"Napoléon" de Ridley Scott passé au crible
Fiction éloignée de la réalité, film à grand spectacle, analyse de spécialistes.......
« Napoléon » de Ridley Scott passé au crible
Moins de deux semaines après sa sortie dans les salles, le film de Ridley Scott consacré à l’Empereur, ne cesse d’alimenter les chroniques. Fiction éloignée de la réalité, film à grand spectacle, analyse de spécialistes…

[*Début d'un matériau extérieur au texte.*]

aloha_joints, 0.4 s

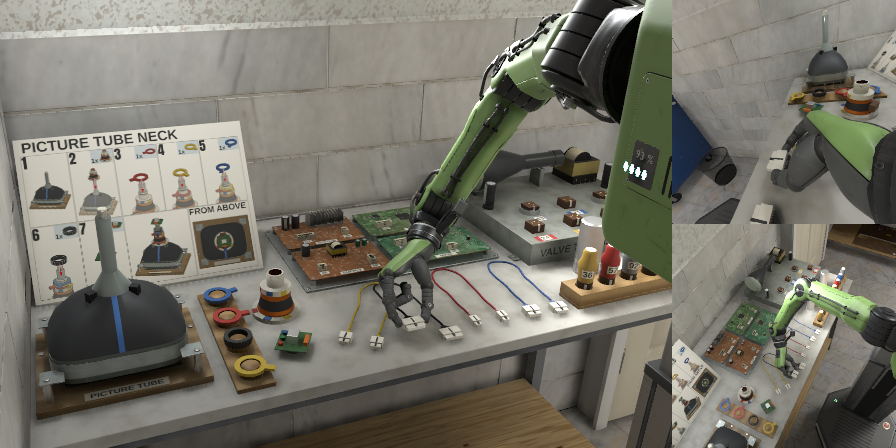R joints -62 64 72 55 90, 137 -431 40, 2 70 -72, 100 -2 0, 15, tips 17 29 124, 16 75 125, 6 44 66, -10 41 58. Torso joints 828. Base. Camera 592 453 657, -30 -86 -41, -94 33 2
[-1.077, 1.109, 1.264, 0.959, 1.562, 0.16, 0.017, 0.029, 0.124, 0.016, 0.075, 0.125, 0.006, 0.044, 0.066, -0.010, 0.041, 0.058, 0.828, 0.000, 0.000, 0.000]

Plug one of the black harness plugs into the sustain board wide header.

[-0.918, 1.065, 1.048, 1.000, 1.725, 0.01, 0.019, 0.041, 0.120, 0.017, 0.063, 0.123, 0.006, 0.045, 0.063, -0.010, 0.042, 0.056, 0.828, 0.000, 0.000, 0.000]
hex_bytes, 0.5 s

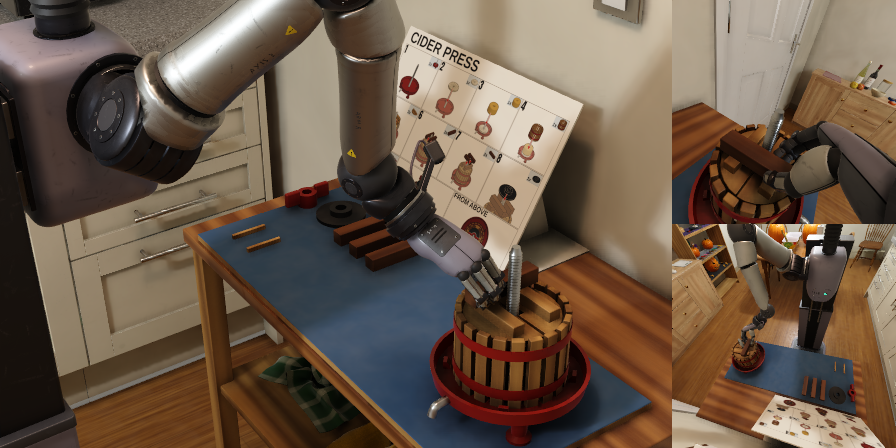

Très attendu depuis son annonce et les BO qui se sont succédé, le « Napoléon » de Ridley Scott est sorti dans les salles le 22 novembre dernier. Depuis, il est au centre de toutes les conversations et plus particulièrement en Corse et à Ajaccio, terre natale de l’Empereur. De fait, le biopic consacré à Bonaparte, d’une durée, dans sa version courte, de deux heures quarante, relate un peu plus de vingt cinq ans de sa vie, marqué par ses temps forts , du siège de Toulon à l’exil à Saint-Hélène passant par le coup d’État du 18 brumaire, le Consulat, le sacre, les campagnes d’Egypte et de Russie, l’exil sur l’île d’Elbe et les batailles d’Austerlitz et de Waterloo. Avec, en guise de fil rouge, l’histoire d’amour qui lie Napoléon à Joséphine. Deux heures quarante pour évoquer les 27 ans qui ont jalonné l’ascension et le déclin de l’Empereur, un exercice bien difficile. D’autant que les scènes relatives à ces périodes se succèdent à la Vitesse grand V. Le réalisateur parvient tout de même, grâce notamment aux moments forts que constituent le siège de Toulon et les deux batailles d’Austerlitz et de Waterloo, à tenir le spectateur en haleine. Mais il se donne la liberté (trop?) de relater une fiction qui s’éloigne souvent de la réalité.
Un film à découvrir
« Ce film n’est pas le chef d’oeuvre attendu, commente Philippe Perfettini, animateur du patrimoine et directeur des collections napoléoniennes de la Ville d’Ajaccio, mais ça se regarde. Le parti pris de faire de Joséphine l’héroïne du film est osé. Ça me va ! Phoenix est trop vieux pour jouer un général de 26 ans mais il est au top pour tout ce qui concerne l’âge mûr de Napoléon ! On se perd beaucoup entre les réalités historiques et les interprétations symboliques. Je suis resté sur ma faim et le film est beaucoup trop court pour évoquer ces périodes. Ceci étant, c’est bien mieux que tout ce que j’ai vu jusqu’ici et je vais y retourner en attendant la version longue. »
Un sentiment partagé, dans son ensemble par Olivier Bianconi, ancien responsable du patrimoine au Pays de Balagna. «Un film n’est pas un documentaire, c’est une œuvre artistique qui, si elle s’inspire de l’histoire, s’autorise légitimement des romances et Scott a pris le parti de livrer un récit infidèle à la réalité pour en servir le narratif fantasmé. Mais le film est beaucoup trop court, malgré son rythme soutenu, pour dérouler un tel parcours. On survole les chapitres de la vie de Napoléon sans en pénétrer les intrigues ni en comprendre la véritable vision. Cela manque d’énergie, de charme, de doute, de fougue et de nuance.. je n’ai pas ressenti le souffle épique qui caractérise l’ascension du petit ajaccien. Il reste toutefois la grandeur de la réalisation à travers les décors, costumes et la photographie...Un film à découvrir avant de voir la version longue. »
« Dans une fiction, il n’est pas interdit de malmener l’histoire »
Pour Xavier Afre, enseignant et spécialiste en matière de septième art, « Napoléon » n’est ni un chef d’oeuvre, ni un grand film mais pas non plus un mauvais film.C’est une fiction et il n’est pas interdit de malmener l’histoire au cinéma. La mise en scène est réussie et si la première partie me semble trop heurtée, le reste est loin d’être inintéressant. Quant à l’aspect central, il est articulé autour de l’histoire entre Napoléon et Joséphine. Au final, il est légitime de se poser la question de la pertinence d’une nouvelle adaptation à l’écran de la vie de l’Empereur, mais j’ai pris du plaisir à voir ce film. Ce n’est certes pas un sommet mais cette œuvre possède sans doute suffisamment de qualités pour intriguer et divertir... »
On retiendra, en guise de lien avec la Corse, les somptueux chants interprétés par Marcel Peres, Laurent Barbolosi, Jérôme Casalonga, Claude Bellagamba et Jean-Etienne Lengiani, de l’ensemble Organum, dont un kyrie eleison issu d’un vieux manuscrit franciscain. Pour le reste, un film à voir afin de se faire sa propre opinion.